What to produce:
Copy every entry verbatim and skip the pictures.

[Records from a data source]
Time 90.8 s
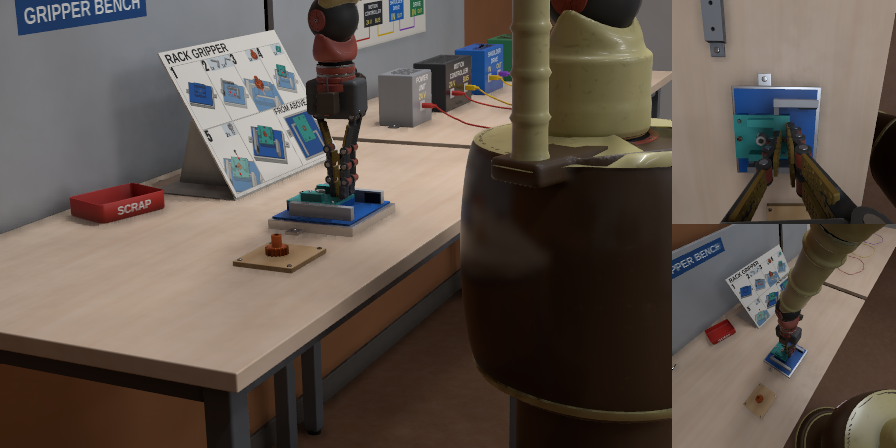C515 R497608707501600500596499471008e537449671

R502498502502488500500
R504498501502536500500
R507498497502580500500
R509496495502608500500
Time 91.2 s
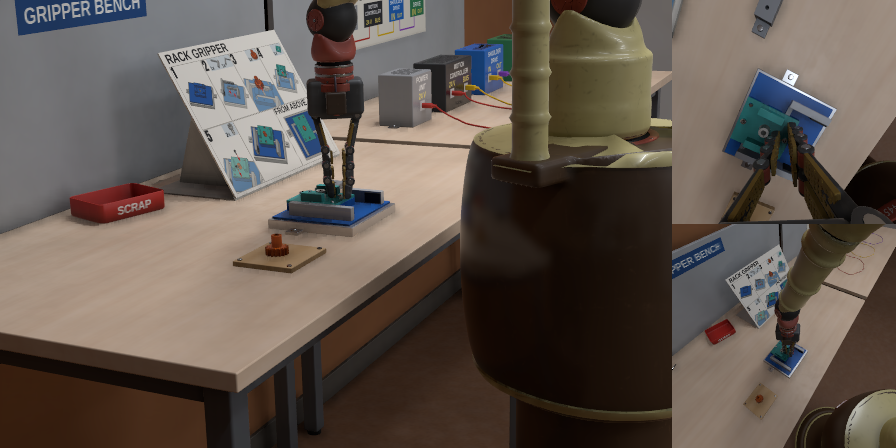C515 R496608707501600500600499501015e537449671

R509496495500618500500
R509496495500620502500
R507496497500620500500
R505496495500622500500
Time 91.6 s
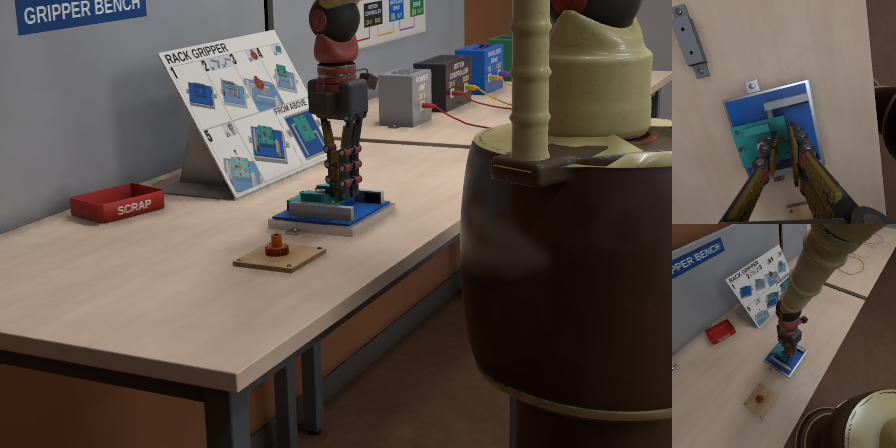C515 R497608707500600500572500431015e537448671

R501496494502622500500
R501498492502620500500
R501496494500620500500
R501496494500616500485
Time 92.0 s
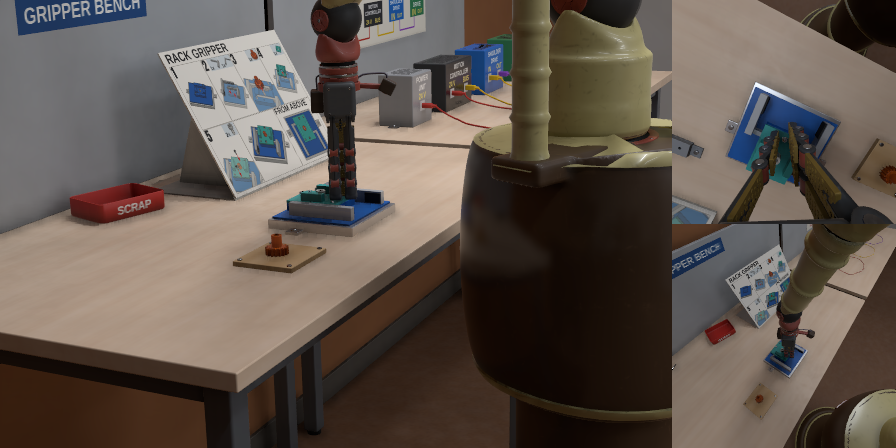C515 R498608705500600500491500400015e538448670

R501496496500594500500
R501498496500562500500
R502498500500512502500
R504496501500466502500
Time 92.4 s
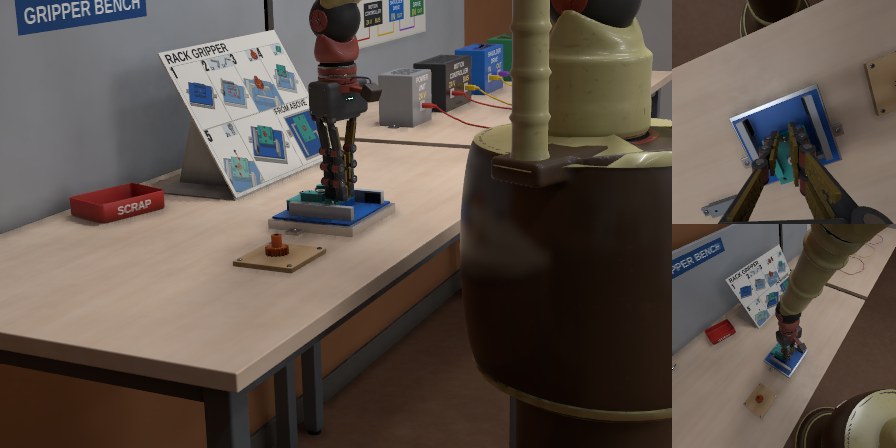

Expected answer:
Time 90.8 s
C515 R497608707501600500596499471008e537449671

R502498502502488500500
R504498501502536500500
R507498497502580500500
R509496495502608500500
Time 91.2 s
C515 R496608707501600500600499501015e537449671

R509496495500618500500
R509496495500620502500
R507496497500620500500
R505496495500622500500
Time 91.6 s
C515 R497608707500600500572500431015e537448671

R501496494502622500500
R501498492502620500500
R501496494500620500500
R501496494500616500485
Time 92.0 s
C515 R498608705500600500491500400015e538448670

R501496496500594500500
R501498496500562500500
R502498500500512502500
R504496501500466502500
Time 92.4 s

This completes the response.